After looking at this collection, I wondered how much the second Iraq war has impacted these children, and just how many have been affected? When searching “children in Iraq,” I came across a presentation given at the Kuala Lumpur War Crimes Tribunal in May 2012. This Tribunal, of the Kuala Lumpur War Crimes Commission (KLWCT), is a Malaysian undertaking established in 2007. In the presentation, the speaker Chris Floyd said:
Line up the bodies of the children, the thousands of children—the infants, the toddlers, the school kids—whose bodies were torn to pieces, burned alive or riddled with bullets during the American invasion and occupation of Iraq. Line them up in the desert sand, walk past them, mile after mile, all those twisted corpses, those scraps of torn flesh and seeping viscera, those blank faces, those staring eyes fixed forever on nothingness.

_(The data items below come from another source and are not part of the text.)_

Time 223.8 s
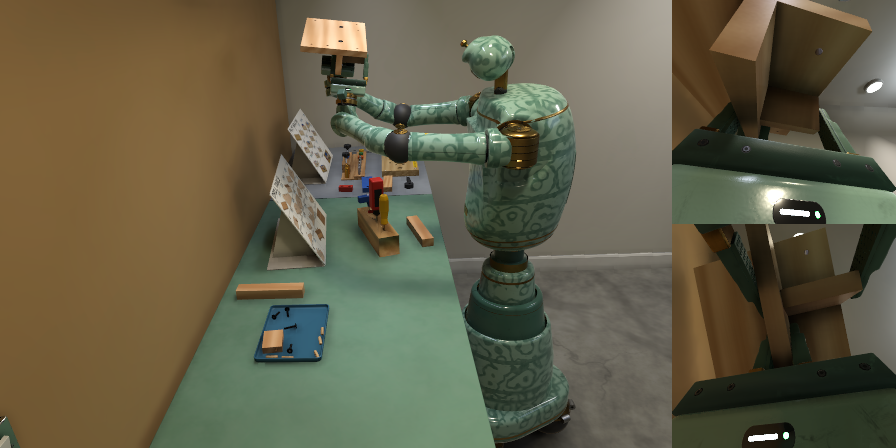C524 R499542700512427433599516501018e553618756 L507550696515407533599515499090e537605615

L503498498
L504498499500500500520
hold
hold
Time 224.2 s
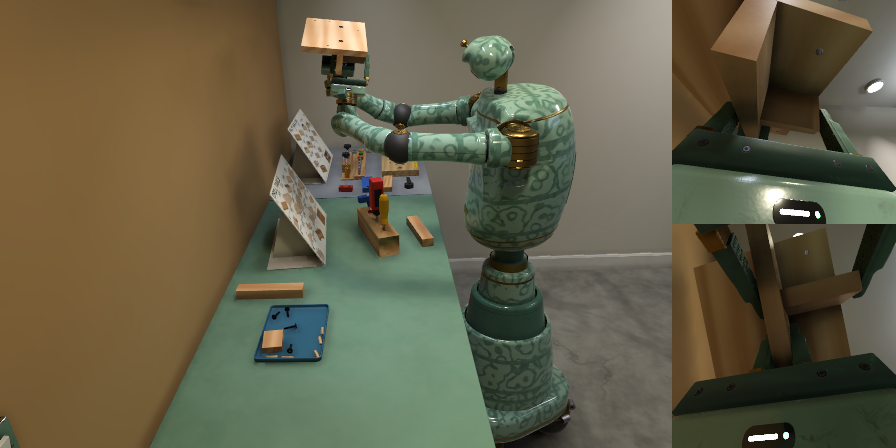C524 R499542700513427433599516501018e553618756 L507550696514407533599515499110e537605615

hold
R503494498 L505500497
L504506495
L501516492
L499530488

This is the reality of what happened in Iraq; there is no other reality.[2]
The presentation made my heart tremble. It is not hard to imagine how the daily hardships—bomb blasts, gunfire, killings of family members, and sectarian violence have wrecked the lives of Iraq’s children.
When pouring over the photographs in Pierce’s work, I do see how children lead a poor life with the wounds of wars and the economic sanctions imposed on Iraq (1990-2003). However, at the same time, Iraqi Children is not entirely about despair, war, and decline. Pierce did not take pictures of suffering. Rather, she chose to portray the humanity Iraqi children share with all the world’s children. There are children selling seeds, sitting in a classroom, and chasing each other down the street. Even in the midst of suffering, there is a sense of the brightness, freedom, and peacefulness that belongs to the childhood. Maybe Olive Pierce decided to let memory heals the scars of time, by using photography to document these children’s sorrow and joy to raise our awareness, that we are all children once, that we are all human beings.

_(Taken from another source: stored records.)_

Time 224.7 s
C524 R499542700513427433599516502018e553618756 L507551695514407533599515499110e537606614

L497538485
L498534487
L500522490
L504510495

您好, yangyang Geng, was born and brought up in a small town in northwestern China. In May 2016, she graduated from Duke University, where she studied liberal arts and international development policy. Before going to Duke, she worked as a journalist with China Central TV.
Endnotes
[1] Online ghosts—an old photograph, Moldavanka, and a little girl, Odessa secrets: the 1905 pogrom, October 7, 2015. Accessed via the Web, March 2016.
[2] Bie Kentane, The Children of Iraq: ‘Was the Price Worth It?’ Global Research, February 19, 2013. Accessed via the Web, February 22, 2016.